The latest ideas on collaborative software tools, AJAX web applications, and that mainstay of bread-and-butter business apps, the spreadsheet, are coming together in wikiCalc, a new application being developed by my old dormmate and VisiCalc originator, Dan Bricklin.

Considering Dan invented the entire idea of the electronic spreadsheet as we know it, we'd be fools not be interested. The history, as Wikipedia explains it, goes like this.
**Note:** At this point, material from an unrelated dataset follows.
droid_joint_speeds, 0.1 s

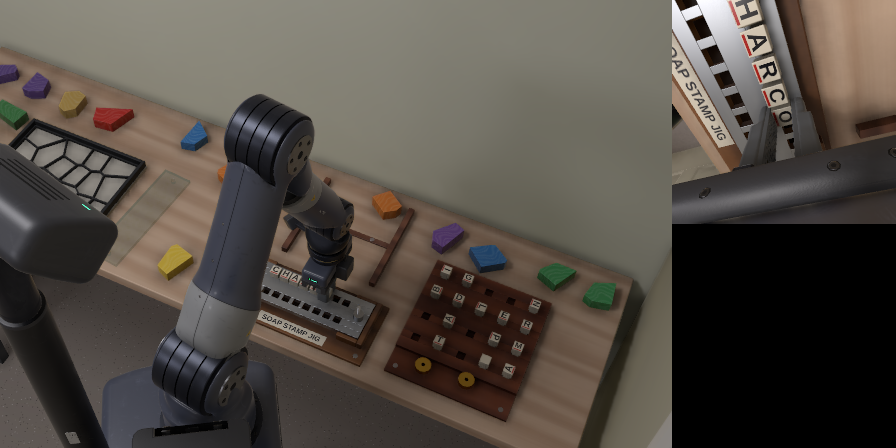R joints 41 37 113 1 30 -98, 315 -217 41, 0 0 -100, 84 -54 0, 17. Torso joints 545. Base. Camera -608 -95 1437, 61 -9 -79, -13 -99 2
The generally recognized inventor of the spreadsheet is Dan Bricklin. Bricklin has spoken of watching his university professor create a table of calculation results on a blackboard. When the professor found an error, he had to tediously erase and rewrite a number of sequential entries in the table, triggering Bricklin to think that he could replicate the process on a computer, using the blackboard as the model to view results of underlying formulas. His idea became VisiCalc, the first application that turned the personal computer from a hobby for computer enthusiasts into a business tool.
You can download the wikiCalc program, and find links to other relevant info, at the AlphaTest Homepage on Dan's company website. It's being provided under the GPL License. And his link on the architecture of the application will be interesting to the technically minded. In particular it describes his solution for allowing simultaneous multiuser access to the sheets.

The current version is fairly limited, but it certainly gives you a sense of the editing style, and the overall intent of the project. Take a look.